Se a visão construída de bruxa é ridícula, rasteira e preconceituosa, a mise-en-scène é convencional ao apelar inicialmente para o suspense, para depois cair em um gore batido e sem graça. A narrativa em episódios em que voltamos para o mesmo e recorrente tempo, está longe de ser novidade. Filmes como Pulp Fiction (Quentin Tarantino, 1994) já recorreram a esse recurso. Creio que o mais importante seja analisar como esse recurso foi utilizado e qual o resultado a que ele chega. E nesse ponto, tudo soa como mais uma futilidade narrativa, pois quando Gladys entra em cena o mistério acaba, mas poderia ainda restar algum suspiro pela motivação da personagem, entretanto não existe nenhuma e sobra ainda uma perspectiva simbólica acerca de uma suposta opressão da infância na contemporaneidade, que também não consigo enxergar, por mais que o horário do desaparecimento das crianças (2:17) sugira o versículo bíblico de Matheus (sim, um dos meninos desaparecidos se chama Matthew), mas essa citação não acrescenta muito ao filme, nem confere a ele algo de especial ou uma mensagem subliminar. 

Mais do que uma boa premissa, um filme precisa ser visto em seu todo, em como ele pensa a conclusão da premissa que levantou.
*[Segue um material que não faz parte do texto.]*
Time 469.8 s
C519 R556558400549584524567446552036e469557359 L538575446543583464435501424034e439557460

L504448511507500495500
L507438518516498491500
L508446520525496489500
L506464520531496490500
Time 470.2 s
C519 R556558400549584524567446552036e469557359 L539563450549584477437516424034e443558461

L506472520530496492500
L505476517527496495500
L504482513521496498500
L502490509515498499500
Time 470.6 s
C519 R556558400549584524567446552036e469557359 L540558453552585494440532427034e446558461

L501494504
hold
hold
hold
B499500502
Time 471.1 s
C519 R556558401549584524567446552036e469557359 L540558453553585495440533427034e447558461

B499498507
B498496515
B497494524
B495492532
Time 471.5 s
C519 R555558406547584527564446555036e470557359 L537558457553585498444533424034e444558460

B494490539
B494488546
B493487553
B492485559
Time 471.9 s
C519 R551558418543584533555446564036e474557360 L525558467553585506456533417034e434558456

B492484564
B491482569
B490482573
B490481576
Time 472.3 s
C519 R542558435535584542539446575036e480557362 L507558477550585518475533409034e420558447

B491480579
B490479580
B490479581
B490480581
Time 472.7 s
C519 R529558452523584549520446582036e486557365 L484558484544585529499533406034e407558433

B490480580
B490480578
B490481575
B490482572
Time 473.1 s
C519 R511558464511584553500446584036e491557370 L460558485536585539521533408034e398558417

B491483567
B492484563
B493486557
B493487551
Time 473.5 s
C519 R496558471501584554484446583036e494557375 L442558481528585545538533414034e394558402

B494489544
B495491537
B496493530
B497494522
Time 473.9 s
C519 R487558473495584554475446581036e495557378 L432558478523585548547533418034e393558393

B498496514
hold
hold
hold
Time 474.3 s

E qual suco podemos tirar de A Hora do Mal, e aqui cabe qualquer justificativa, seja ela simbólica, cinematográfica ou social. Para mim, o tal hype vem de um merchandising aprumado e certeiro para transformar um filme esquecível (apesar de bem realizado tecnicamente) do circuito em algo especial e fora da curva. Alguns compararam a narrativa de Cregger a de Stephen King, ao meu ver uma comparação injusta, já que King fundamenta muito bem suas premissas, inclusive um de seus atributos. Mas para mim, cinema precisa ir mais fundo tanto na linguagem quanto na narrativa, o que infelizmente não é o caso desse incensado filme mediano vindo de Hollywood.